While the non sex offenders among us are getting on with our daily lives, with the kids somewhere other than to the fore of our minds because we think they are safe at school/club/friend's house/play park, or even in our own garden, the sex predator is there, in the background, watching.

There is no doubt that our society must move against these people, and that police checks on all those who wish to work with minors and the vulnerable will do something to reduce the dangers to some, but we have to remember that the majority of people who live among us are decent, caring, and safe with our children.

Sexual predation is not a new phenomenon. It is as old as mankind. Now, however, there are more opportunities for the predators because children actually don't have the degree of protection they used to have. On paper they do, but physically/visually.................

This is partly due to the fragmented nature of our society/communities, partly to the toothless nature of our laws, and partly to the fact that those who would have gone out of their way to 'look after' them are now too fearful to get involved.

Far from protecting children, these things conspire to make them even more vulnerable.

I was asked to undergo a 'police check' so that I could be called upon to help our local primary school (which my elder son attends)........the usual things like transport assistance on trips, gardening, sports, and so on.........but I declined.
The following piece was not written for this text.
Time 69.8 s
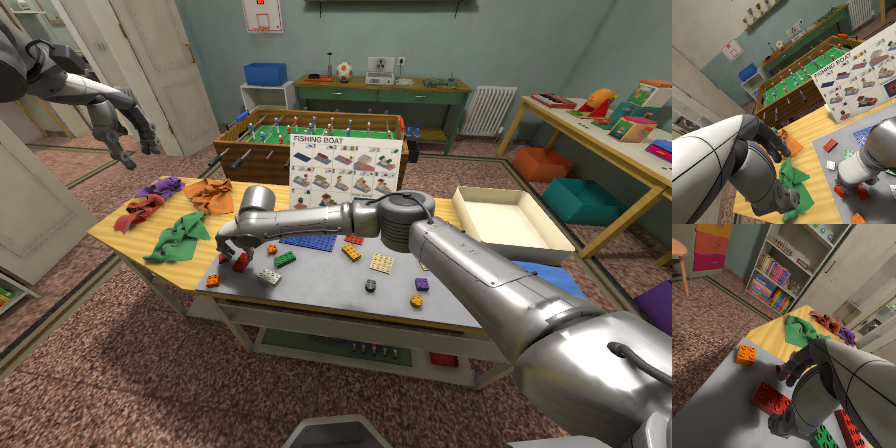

The school secretary couldn't get her head round why I wouldn't want to help the school. I explained that I would love to help the school and felt that I had much to offer, but I had no intentions of working with other peoples' children as I had no desire to put myself in a vulnerable position. There are others like me in our community. By taking myself out of one vulnerable position I have put myself into another.

That is one of the sad aspects of this whole problem............fewer people getting involved means less likelihood of a cohesive community, which means the children are the losers once again.

Misappropriation of Human Rights law, insufficient punishment for offenders, alcohol/drug abuse, poverty, lack of communication, mistrust of the authorities, lack of backbone in government, incompetence of child protection bodies, and fear all conspire to create a favourable world for the predators.

What we need is punishment which suits the crime. The perpetrators of sexual atrocities against children should be locked up for the rest of their lives and fed bread and water.

Wally
12th Sep 2009, 08:07 AM
I wish I had Aengus and Old woman's way with words!

I think you Aengus, and my OH feel the same way.

Paedophiles are manipulative and clever, we had one in our tiny village, he was like the pied piper. They occur everywhere and will slither around any legislation.

classic_astra
12th Sep 2009, 08:11 AM
In a way being a paedophile is no different, and thus in this way no less acceptable, than being gay as it is simply an alternative sexuality.
x

i cant believe wat ive just read!!

classic_astra
12th Sep 2009, 08:15 AM
My goodness. I cannot believe I have just read this. I actually cried after reading what you said.

I HAD TYPED A REPLY BUT HAVE DECIDED TO TAKE IT OUT. I'm not getting into this discussion. There's just one thing I want to say...

Puzzles it's the children who are the victim's. NOT the abusers/paedophiles. Im sorry and I don't mean to single you out, but I am absolutely disgusted with what you said. You would be wise to remember that it's the CHILDREN WHO ARE THE VICTIMS :(

i second this, how can you feel sorry for child abusers!?! as a victim of child abuse myself, and from a livery yard, its a senstive subject but im sure most of us can agree that all proven child abusers SHOULD rot in jail. end of.